My Lords, I rise to support the amendments proposed by my noble friend Lord Trenchard and agree with what he, and my noble friends Lady Noakes and Lady Neville-Rolfe, have said. However, listening to this debate, I have occasionally felt the House has been transported back to the debates on the corn laws in the early 19th century. Then, as now, landowners, supported by their friends—romantic believers in an unchanging rural England—argued that we should prevent the import of cheap food, protect the labouring classes from their predilection for it and require them to eat more expensive food and that if we did not, it would mean our farming industry would be destroyed, our fields would remain untilled and our agricultural capacity would be permanently diminished. We know, of course, that the protectionists lost and the free traders won. Most people look back and think that was one of the great victories for progressive legislation in this country which raised the well-being of the labouring classes, although it may have diminished rents of landowners for a time. I hope we will bear that in mind as we consider these amendments.
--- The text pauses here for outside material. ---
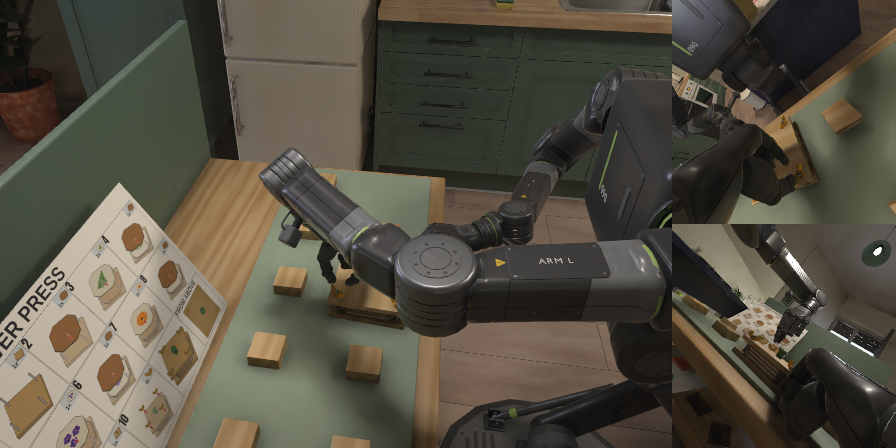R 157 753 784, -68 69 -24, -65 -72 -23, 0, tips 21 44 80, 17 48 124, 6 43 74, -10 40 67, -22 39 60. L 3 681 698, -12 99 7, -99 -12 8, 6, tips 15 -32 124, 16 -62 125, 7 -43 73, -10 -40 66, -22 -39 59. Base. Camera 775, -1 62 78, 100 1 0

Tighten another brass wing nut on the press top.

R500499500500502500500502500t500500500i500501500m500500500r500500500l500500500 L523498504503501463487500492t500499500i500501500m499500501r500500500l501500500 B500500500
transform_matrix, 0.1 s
It is generally accepted that WTO rules permit us to ban foods based on their risks to human health. So it should, as long as those rules are scientifically based. It is also generally accepted that WTO rules do not, unless in rare and exceptional circumstances, permit bans on imports based on the production processes used if they do not have an impact on human health. That is why the EU ban on US poultry washed in peracetic acid or very dilute solution of chlorine is based on the supposed risk to human health, not on the welfare of chickens. We all know the scientific basis for the allegation of risk to human life is tenuous, otherwise the population of North America would not be so large. That is why the noble Lord, Lord Grantchester, and others, want a standard based on the welfare of poultry, not on the welfare of humans. However, to do so would be contrary to WTO rules. Paradoxically, they are asking us to set aside an international treaty, albeit for specific and limited purposes. There are reasons the WTO has these rules. First, when countries prohibit the import of goods, particularly food, based on the alleged inferiority of standards in other countries, it is usually done for protectionist reasons and not for the reasons they give. Secondly, it is extremely difficult to enforce rules about standards applied in another country, unless you adopt quasi-colonial controls reaching out into those countries from more developed countries, which many countries in the world do not want to see themselves subjected to. The WTO recommends where possible we adopt international standards, as my noble friend Lord Trenchard said, such as Codex Alimentarius and so on, as long as they are based on sound science.
I hope that the House will think twice before going back more than a century to introduce protectionism, flout international law and do something where the sole purpose is to raise the cost of food.